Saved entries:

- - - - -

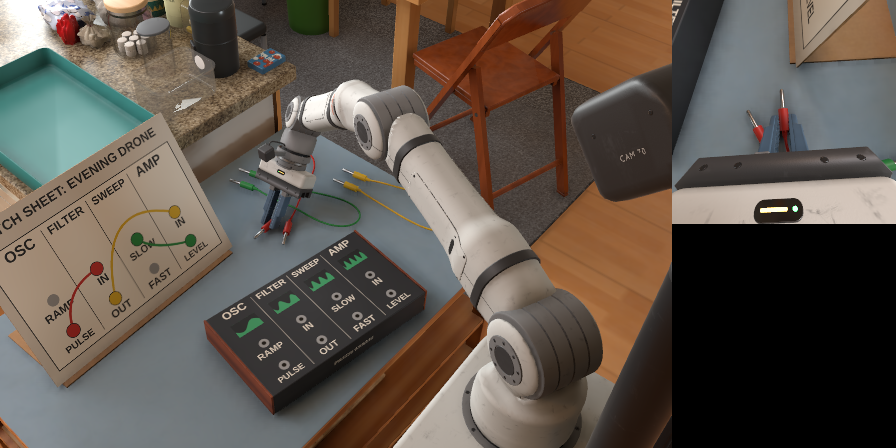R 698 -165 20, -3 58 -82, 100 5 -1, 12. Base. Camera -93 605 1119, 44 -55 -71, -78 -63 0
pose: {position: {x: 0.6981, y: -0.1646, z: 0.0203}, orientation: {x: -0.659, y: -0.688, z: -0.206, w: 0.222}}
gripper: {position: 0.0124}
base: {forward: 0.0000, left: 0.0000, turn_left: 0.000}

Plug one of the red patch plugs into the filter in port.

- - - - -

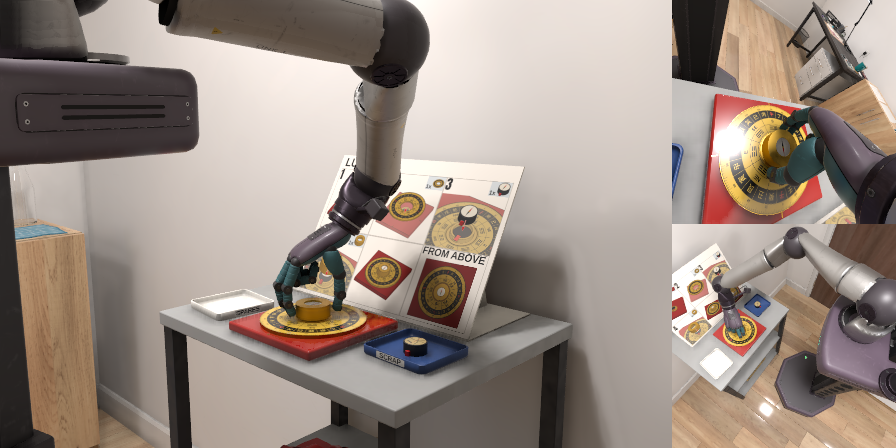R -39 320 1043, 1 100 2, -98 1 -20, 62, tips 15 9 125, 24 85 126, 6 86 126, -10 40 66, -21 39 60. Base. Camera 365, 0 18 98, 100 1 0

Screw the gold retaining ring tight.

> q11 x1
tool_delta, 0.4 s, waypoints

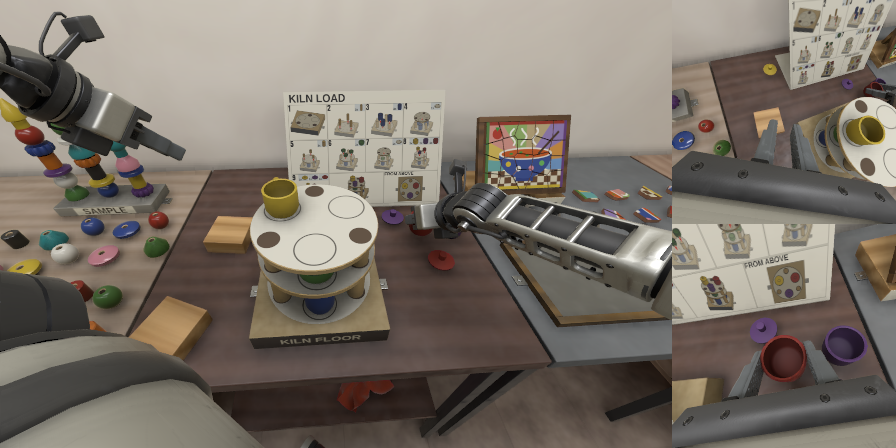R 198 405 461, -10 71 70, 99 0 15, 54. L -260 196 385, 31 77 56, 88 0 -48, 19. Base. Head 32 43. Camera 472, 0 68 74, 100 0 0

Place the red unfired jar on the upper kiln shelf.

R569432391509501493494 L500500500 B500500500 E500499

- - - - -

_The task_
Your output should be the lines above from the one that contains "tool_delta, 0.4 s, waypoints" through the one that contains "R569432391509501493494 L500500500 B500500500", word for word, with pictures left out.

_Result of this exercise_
tool_delta, 0.4 s, waypoints

R 198 405 461, -10 71 70, 99 0 15, 54. L -260 196 385, 31 77 56, 88 0 -48, 19. Base. Head 32 43. Camera 472, 0 68 74, 100 0 0

Place the red unfired jar on the upper kiln shelf.

R569432391509501493494 L500500500 B500500500 E500499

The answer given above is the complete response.